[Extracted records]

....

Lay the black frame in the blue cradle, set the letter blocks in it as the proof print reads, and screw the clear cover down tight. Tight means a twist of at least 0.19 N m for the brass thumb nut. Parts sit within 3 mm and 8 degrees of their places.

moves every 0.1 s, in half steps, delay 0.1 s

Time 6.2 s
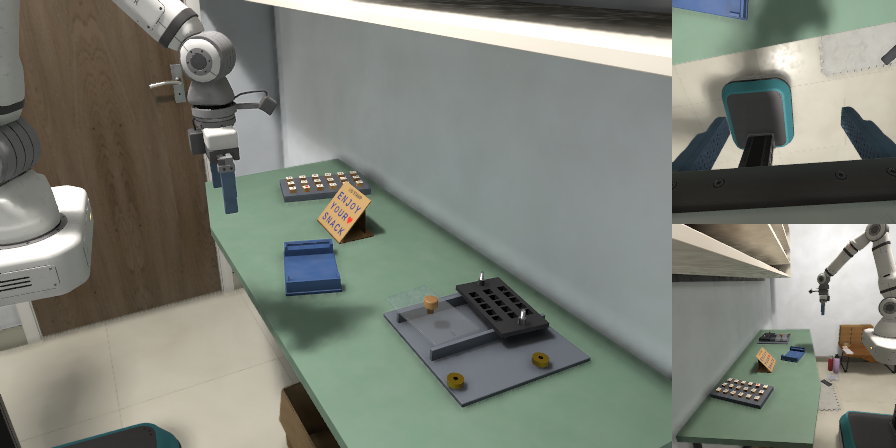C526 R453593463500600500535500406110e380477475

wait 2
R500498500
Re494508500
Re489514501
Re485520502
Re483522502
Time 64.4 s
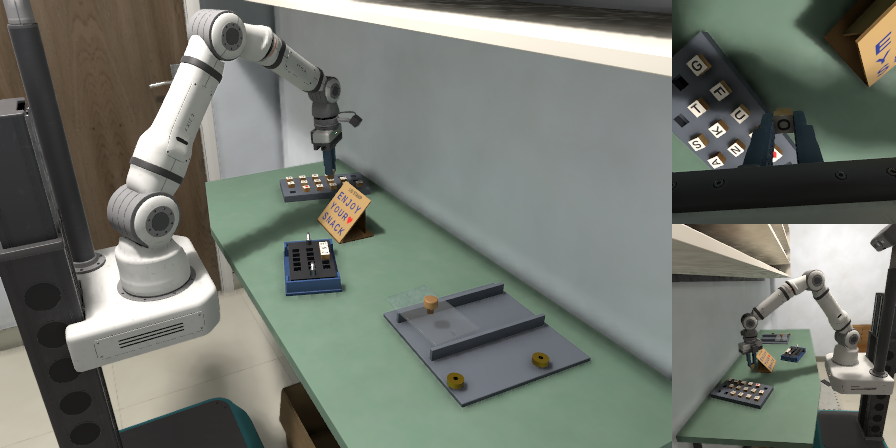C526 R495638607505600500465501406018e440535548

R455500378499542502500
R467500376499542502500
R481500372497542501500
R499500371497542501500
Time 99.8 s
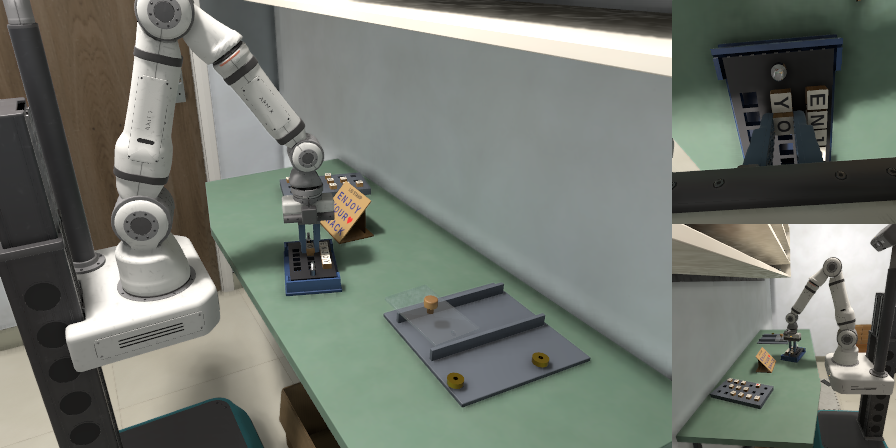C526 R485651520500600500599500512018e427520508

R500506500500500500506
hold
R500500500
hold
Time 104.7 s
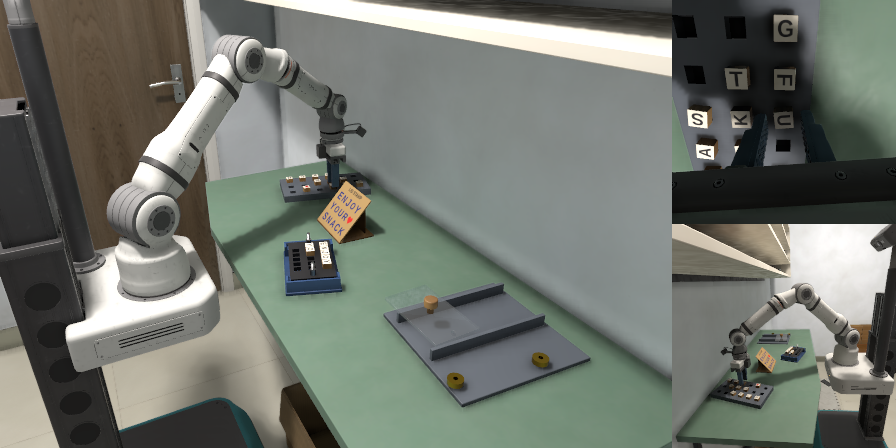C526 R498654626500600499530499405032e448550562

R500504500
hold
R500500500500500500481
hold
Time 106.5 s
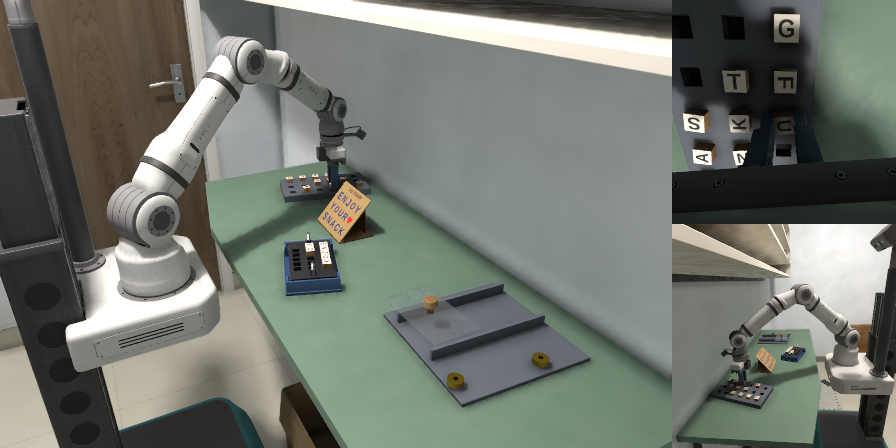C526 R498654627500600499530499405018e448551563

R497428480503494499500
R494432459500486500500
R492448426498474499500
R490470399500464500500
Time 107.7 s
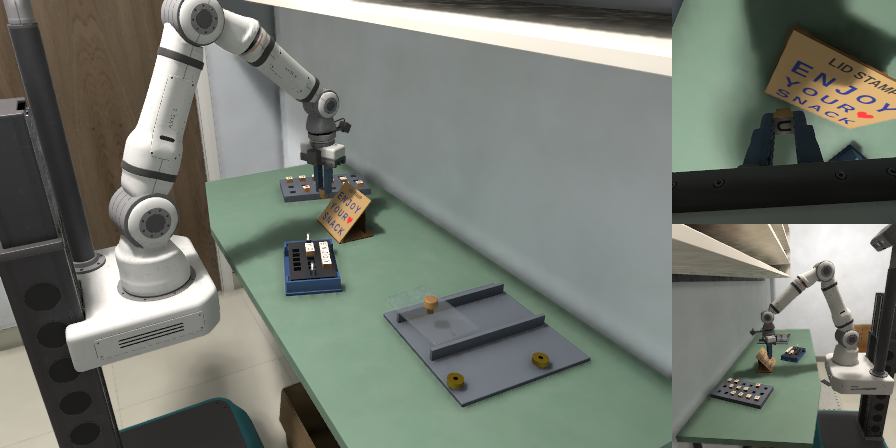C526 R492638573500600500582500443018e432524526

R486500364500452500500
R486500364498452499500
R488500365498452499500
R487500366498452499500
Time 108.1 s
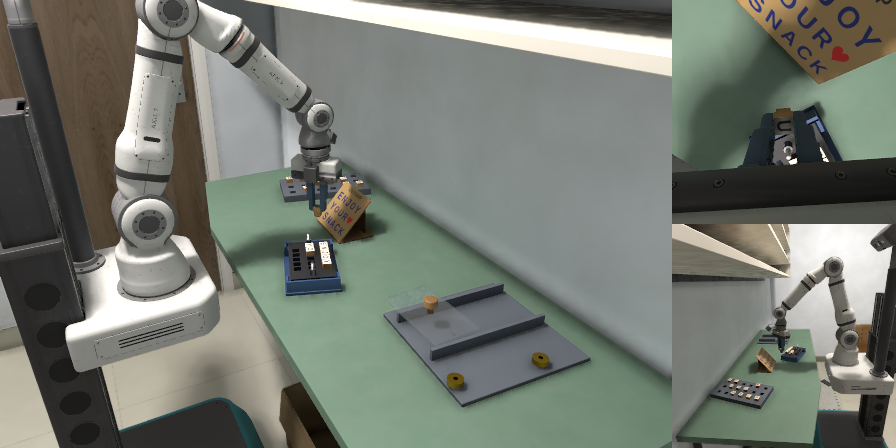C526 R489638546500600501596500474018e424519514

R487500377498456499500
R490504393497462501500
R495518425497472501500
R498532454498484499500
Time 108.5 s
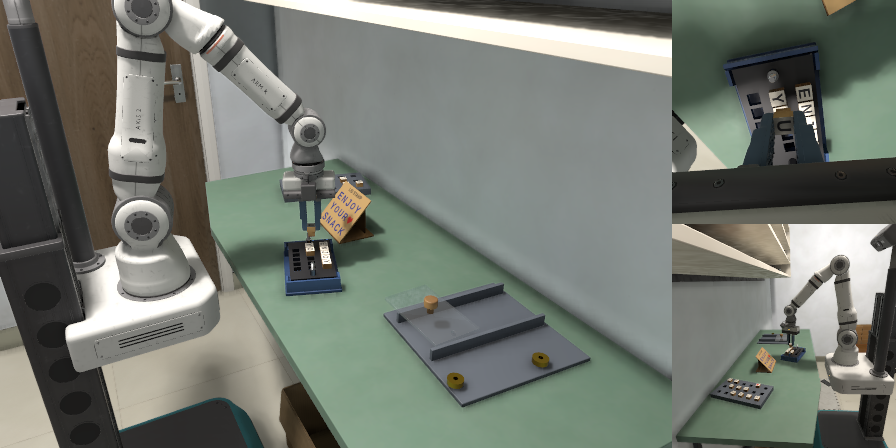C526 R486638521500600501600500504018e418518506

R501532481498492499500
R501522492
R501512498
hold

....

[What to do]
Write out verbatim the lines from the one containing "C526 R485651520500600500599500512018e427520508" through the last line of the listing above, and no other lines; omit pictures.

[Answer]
C526 R485651520500600500599500512018e427520508

R500506500500500500506
hold
R500500500
hold
Time 104.7 s
C526 R498654626500600499530499405032e448550562

R500504500
hold
R500500500500500500481
hold
Time 106.5 s
C526 R498654627500600499530499405018e448551563

R497428480503494499500
R494432459500486500500
R492448426498474499500
R490470399500464500500
Time 107.7 s
C526 R492638573500600500582500443018e432524526

R486500364500452500500
R486500364498452499500
R488500365498452499500
R487500366498452499500
Time 108.1 s
C526 R489638546500600501596500474018e424519514

R487500377498456499500
R490504393497462501500
R495518425497472501500
R498532454498484499500
Time 108.5 s
C526 R486638521500600501600500504018e418518506

R501532481498492499500
R501522492
R501512498
hold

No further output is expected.